On the Dieng plateau, southwest of Samarang, and not far from Boro Boedor, there are ruins of more than four hundred temples, and the traces of a city greater than any now existing on the island. This region has received comparatively little attention from archæologists, although it has yielded rich treasures in gold, silver, and bronze objects, a tithe of which are preserved in the museum of the Batavian Society. For years the Dieng villagers paid their taxes in rough ingots of gold melted from statuettes and ornaments found on the old temple sites, and more than three thousand florins a year were sometimes paid in such bullion. The Goenoeng Praoe, a mountain whose summit-lines resemble an inverted praoe, or boat, is the fabled home of the gods; and the whole sacred height was once built over with temples, staircases of a thousand steps, great terraces, and embankment walls, now nearly lost in vegetation, and wrecked by the earthquakes of that very active volcanic region. These Dieng temples appear to have been solid structures, whose general form and ornamentation so resemble the ruins in Yucatan and the other states of Central America that archæologists still revolve the puzzle of them, and hazard no conjectures as to the worshipers and their form of worship, save that the rites or sacrifices were very evidently conducted on the open summits or temple-tops. I could not obtain views of these ruined pyramid temples from any of the Batavia photographers, to satisfy me as to their exact lines even in decay. There are other old Siva temples in that region furtively worshiped still, and the “Valley of Death,” where the fabled upas grew, was long believed to exist in that region, where the cult of the destroyer was observed.

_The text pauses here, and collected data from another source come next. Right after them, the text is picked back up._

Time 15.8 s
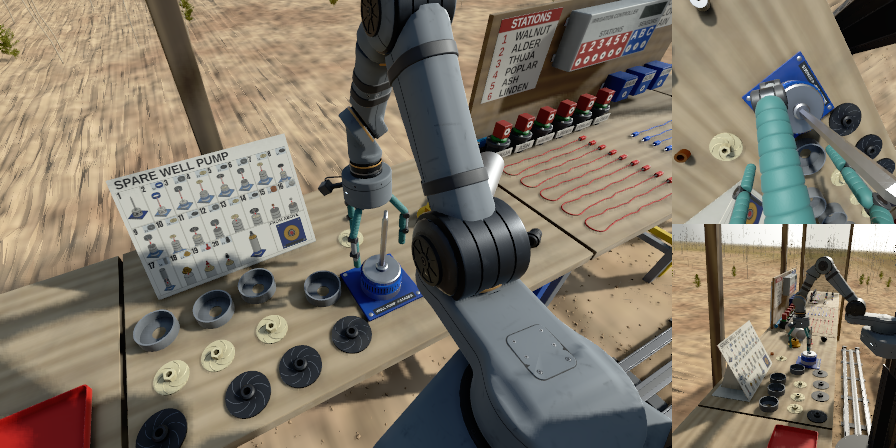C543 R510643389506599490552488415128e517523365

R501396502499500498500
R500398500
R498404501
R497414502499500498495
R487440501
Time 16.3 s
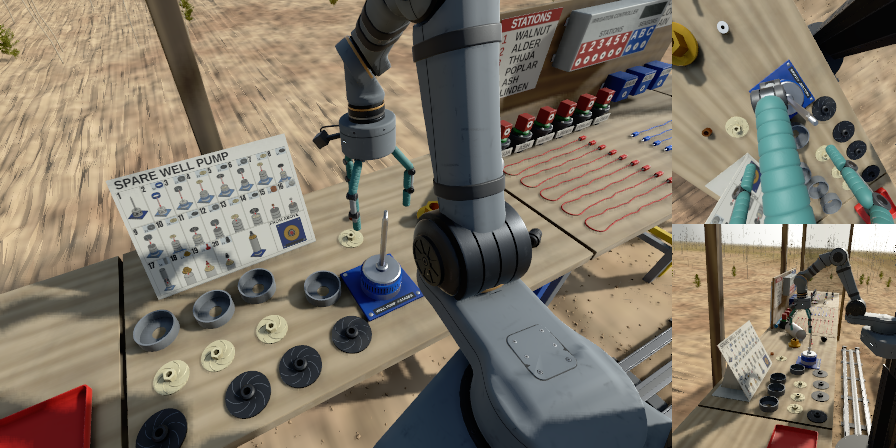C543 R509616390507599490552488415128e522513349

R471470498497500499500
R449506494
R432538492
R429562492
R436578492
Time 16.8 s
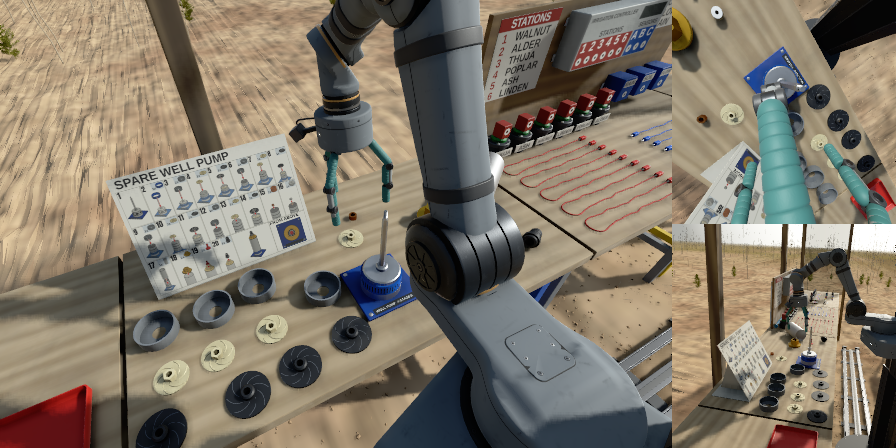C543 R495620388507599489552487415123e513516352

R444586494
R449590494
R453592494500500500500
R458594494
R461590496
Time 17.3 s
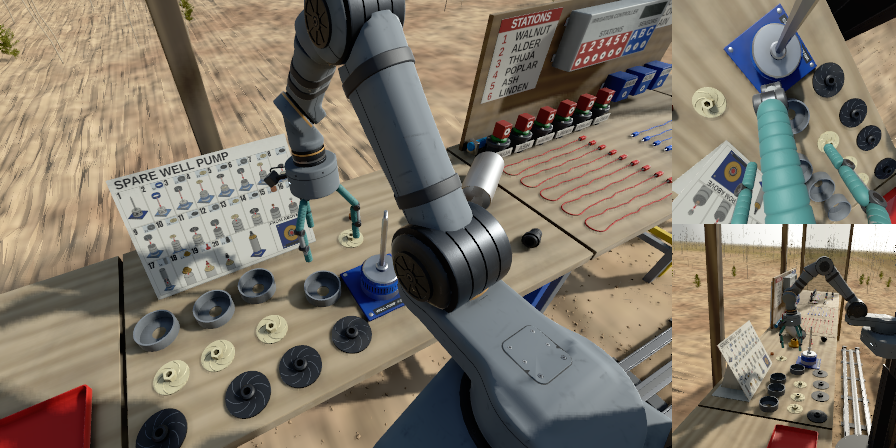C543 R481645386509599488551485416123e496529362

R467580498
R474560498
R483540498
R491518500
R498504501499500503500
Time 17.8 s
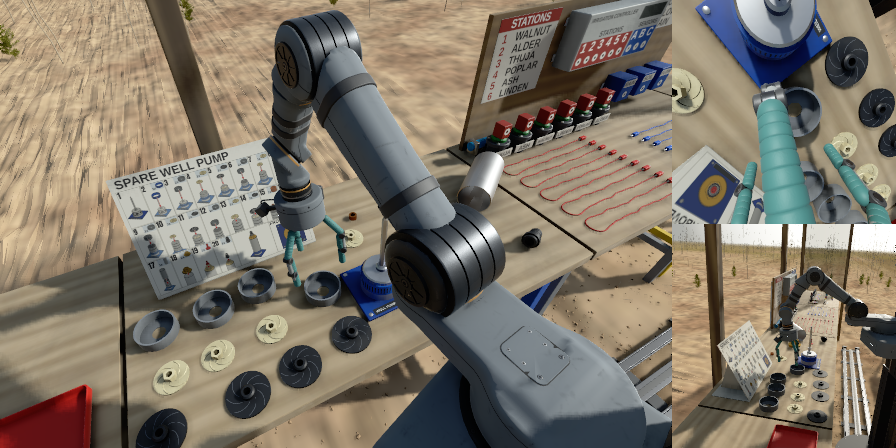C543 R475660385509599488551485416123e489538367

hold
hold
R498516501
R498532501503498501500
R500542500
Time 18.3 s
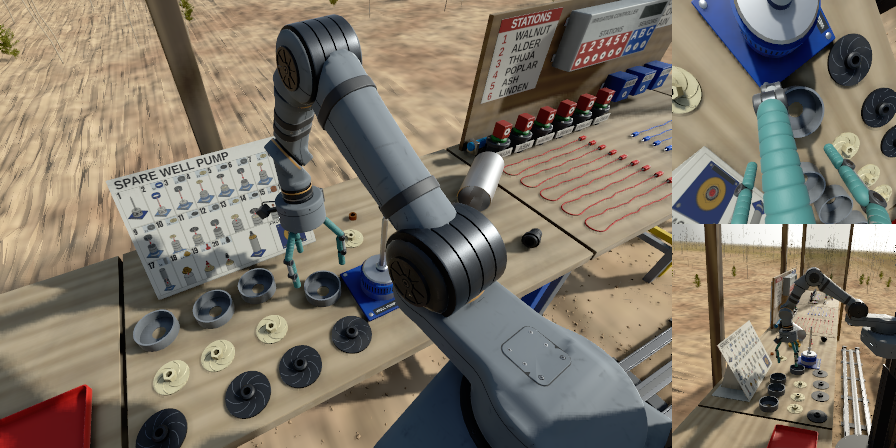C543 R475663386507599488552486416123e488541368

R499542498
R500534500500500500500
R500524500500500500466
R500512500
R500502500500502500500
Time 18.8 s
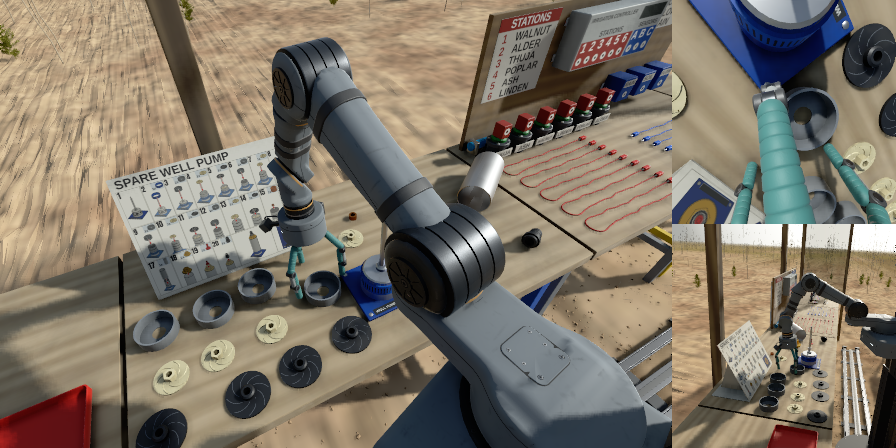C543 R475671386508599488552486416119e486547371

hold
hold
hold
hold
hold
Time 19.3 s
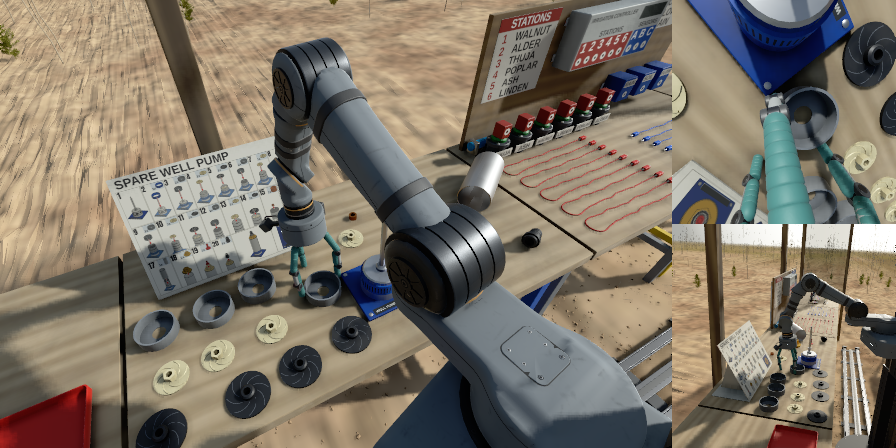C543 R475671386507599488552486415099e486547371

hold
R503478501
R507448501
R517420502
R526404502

GANESHA, THE ELEPHANT-HEADED GOD.

M. de Charnay did not visit these pyramid temples of the Dieng plateau; but after seeing the temple of Boro Boedor, and those at Brambanam, he summed up the resemblances of the Buddhist and Brahmanic temples of Java to those at Palenque and in Yucatan as consisting: in the same order of gross idols; the pyramid form of temple, with staircases, like those of Palenque and Yucatan; the small chapels or oratories, with subterranean vaults beneath the idols; the same interior construction of temples; the stepped arches; the details of ornamentation, terraces, and esplanades, as in Mexico and Yucatan; and the localization of temples in religious centers far from cities, forming places of pilgrimage, as at Palenque, Chichen-Itza, and, in a later time, at Cozumel.[5]